そこには均整のとれた体に、鋭い視線をたたえた男がいた。
部屋の主、ラインハルト・フォン・ローエングラムがいた。
彫刻のような男だった。
何もかもが、美形だった。
指が、美形。
髪が、美形、
棟も足も肩も美形。
目から放たれている、眼光までが美形だった。
この男が、実戦戦争界のドンである。様々な伝説に彩られ、銀河系の戦争技の頂点に立つこの男が、ラインハルトであった。
「陛下。お呼びした彼が来ました」
ロイエンタールが声を掛けると同時に、ドアが開いた。
一見、どこにでもいそうな男であった。
美男子ではない。しかし、自分の肉体に、何か独特の気配をまとわり付かせている。
不思議な、男であった。
--ヤン・ウェンリー。
それが、この男の名前であった。
(続く)
「まあ、座れや、ヤン--」
ラインハルトが、微笑しながら言った。
「聴いてるぜ、色々とな」
「何をだ」
「だから色々だよ、ビュッテンフェルトの事や、ミュラーの一件とかさ--」
初対面のヤンに、ラインハルトはざっくばらんな口調でいった。
以前からの顔見知りであったかと、ふとそんな錯覚に陥りそうであった。
「うれしいねえ、あんたみたいな人がいてさ--。俺はよう、久し振りに血が騒いだぜ」
皇帝が、にっと笑った。そして、周りを見渡した
「こんなごたいそうなものを造っちまってよ、王朝なんてのを持つようになっちゃお終めえだな。戦争屋じゃなくて、政治家じゃねえか。自分で造ったものに振り回されて、大好きな戦争が、できなくなっちまう--」
「戦争が、好きですか」
「おう、好きだよ。派手な戦争も地味な戦争もみな好きだ。多くて強大な敵軍をぶちのめした時なんざたまらねえな。あんただってそうだろう?」
「好きです」
ヤンの口から、ほろりと出ていた。
「その好きな戦争がよ、最近はやり難くなっちまってなあ--これだけ所帯がでかくなっちまうとよ」
「ところでよ、あんた、帰ったあとで、俺を怒らせるような発言はしねえだろうな」
「怒らせる?」
「例えば、帝国に勝ったとか、帝国は弱いだとかさ。ビッテンフェルトやミュラー程度に勝っただけで、そう言われちゃあ困るんだよ」
「しないよ。
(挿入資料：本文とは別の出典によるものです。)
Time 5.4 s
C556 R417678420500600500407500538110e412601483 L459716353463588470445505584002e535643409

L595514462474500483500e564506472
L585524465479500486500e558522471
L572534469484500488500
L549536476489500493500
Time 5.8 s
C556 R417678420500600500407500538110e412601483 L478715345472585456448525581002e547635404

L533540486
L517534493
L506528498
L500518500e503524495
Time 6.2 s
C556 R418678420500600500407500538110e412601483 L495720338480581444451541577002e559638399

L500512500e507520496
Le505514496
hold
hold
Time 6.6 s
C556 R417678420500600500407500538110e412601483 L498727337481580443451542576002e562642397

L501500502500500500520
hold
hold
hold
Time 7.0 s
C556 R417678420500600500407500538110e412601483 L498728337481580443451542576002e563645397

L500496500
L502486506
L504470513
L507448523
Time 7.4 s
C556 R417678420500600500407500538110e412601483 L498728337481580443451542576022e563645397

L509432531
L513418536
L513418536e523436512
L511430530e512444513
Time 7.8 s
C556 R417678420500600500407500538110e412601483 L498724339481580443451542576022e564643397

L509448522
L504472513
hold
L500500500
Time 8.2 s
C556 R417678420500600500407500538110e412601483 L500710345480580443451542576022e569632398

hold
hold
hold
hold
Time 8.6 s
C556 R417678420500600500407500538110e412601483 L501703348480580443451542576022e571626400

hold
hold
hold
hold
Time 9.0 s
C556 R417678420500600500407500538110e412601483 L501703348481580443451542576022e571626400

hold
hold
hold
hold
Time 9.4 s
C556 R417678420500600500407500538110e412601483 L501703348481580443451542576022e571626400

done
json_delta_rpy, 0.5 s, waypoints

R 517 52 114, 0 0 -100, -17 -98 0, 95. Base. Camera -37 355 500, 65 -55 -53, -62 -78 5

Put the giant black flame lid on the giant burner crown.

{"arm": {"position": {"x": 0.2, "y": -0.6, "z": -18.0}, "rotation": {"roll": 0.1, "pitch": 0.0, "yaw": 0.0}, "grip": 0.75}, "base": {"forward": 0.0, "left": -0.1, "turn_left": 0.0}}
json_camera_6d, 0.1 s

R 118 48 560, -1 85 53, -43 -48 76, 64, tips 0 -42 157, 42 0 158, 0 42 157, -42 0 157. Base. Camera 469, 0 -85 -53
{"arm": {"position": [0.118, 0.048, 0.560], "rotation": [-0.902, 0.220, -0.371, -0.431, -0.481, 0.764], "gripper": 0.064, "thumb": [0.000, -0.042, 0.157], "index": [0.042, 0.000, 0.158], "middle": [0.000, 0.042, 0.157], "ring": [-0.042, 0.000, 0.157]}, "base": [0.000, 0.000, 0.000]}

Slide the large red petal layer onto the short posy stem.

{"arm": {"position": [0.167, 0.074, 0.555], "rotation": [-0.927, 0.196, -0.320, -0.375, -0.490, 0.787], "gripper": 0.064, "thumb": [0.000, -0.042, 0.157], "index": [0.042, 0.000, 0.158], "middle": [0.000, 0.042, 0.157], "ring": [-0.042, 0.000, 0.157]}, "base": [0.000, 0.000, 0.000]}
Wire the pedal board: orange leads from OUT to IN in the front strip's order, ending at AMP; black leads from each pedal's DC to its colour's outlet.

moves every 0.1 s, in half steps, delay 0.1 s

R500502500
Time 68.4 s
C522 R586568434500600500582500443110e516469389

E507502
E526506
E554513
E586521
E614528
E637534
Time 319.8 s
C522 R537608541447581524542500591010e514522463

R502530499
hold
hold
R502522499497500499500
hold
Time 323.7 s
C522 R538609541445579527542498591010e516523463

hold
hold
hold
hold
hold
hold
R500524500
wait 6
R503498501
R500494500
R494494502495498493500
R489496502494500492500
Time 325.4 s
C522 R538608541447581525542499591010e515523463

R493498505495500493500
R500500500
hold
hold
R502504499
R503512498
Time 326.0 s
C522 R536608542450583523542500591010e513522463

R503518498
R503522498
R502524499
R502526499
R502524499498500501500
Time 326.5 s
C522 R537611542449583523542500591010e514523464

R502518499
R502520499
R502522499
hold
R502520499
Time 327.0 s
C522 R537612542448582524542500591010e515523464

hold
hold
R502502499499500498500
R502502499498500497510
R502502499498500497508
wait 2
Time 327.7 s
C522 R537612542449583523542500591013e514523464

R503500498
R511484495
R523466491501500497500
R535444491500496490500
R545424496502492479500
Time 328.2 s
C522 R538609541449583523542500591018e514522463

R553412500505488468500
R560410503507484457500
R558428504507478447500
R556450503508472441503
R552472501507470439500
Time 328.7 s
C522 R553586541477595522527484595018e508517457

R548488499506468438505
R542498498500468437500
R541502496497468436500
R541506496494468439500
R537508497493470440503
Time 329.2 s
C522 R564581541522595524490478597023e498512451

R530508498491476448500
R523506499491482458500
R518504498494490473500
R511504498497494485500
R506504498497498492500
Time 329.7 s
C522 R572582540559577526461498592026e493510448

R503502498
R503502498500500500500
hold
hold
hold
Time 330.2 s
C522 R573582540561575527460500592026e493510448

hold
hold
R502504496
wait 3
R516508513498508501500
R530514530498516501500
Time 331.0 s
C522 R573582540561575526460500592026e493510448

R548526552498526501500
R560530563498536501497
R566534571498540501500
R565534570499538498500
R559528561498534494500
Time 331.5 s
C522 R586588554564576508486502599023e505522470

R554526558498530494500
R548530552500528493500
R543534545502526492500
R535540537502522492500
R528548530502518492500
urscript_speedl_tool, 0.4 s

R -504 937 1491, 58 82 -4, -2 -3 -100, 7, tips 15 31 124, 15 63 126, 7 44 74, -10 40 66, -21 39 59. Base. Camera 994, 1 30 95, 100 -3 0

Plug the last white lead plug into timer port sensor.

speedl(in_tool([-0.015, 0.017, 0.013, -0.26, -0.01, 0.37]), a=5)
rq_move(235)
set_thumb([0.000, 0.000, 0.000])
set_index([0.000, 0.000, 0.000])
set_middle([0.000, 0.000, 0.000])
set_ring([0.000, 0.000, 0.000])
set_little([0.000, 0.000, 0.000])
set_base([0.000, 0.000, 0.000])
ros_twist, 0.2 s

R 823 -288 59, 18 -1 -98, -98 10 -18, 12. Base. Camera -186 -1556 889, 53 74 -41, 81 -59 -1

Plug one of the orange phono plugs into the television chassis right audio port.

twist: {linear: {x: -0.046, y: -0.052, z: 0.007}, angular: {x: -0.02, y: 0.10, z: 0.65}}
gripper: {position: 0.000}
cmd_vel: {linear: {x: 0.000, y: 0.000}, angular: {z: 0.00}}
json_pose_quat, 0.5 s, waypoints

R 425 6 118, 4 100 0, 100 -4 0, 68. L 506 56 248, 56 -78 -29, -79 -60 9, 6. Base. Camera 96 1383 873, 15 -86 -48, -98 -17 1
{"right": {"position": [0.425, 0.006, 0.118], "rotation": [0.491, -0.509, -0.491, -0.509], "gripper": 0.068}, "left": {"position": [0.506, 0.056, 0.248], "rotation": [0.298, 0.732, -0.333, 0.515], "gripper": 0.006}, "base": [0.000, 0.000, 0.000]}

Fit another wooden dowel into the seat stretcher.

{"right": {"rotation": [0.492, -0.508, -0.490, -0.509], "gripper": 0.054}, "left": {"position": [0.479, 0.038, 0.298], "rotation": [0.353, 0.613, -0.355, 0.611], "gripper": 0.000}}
ただ、ひとつ訊かせて貰えるかい」
「ほう、なんだい」
「誰に勝てば、帝国に勝ったと言っていいんだい?」
「いい質問だ」
皇帝は答え、ぽん、と自分の胸を叩いた。
「この、ラインハルトにさ---」
言った。
P.S--そして、800万人死にましたとさ(笑)。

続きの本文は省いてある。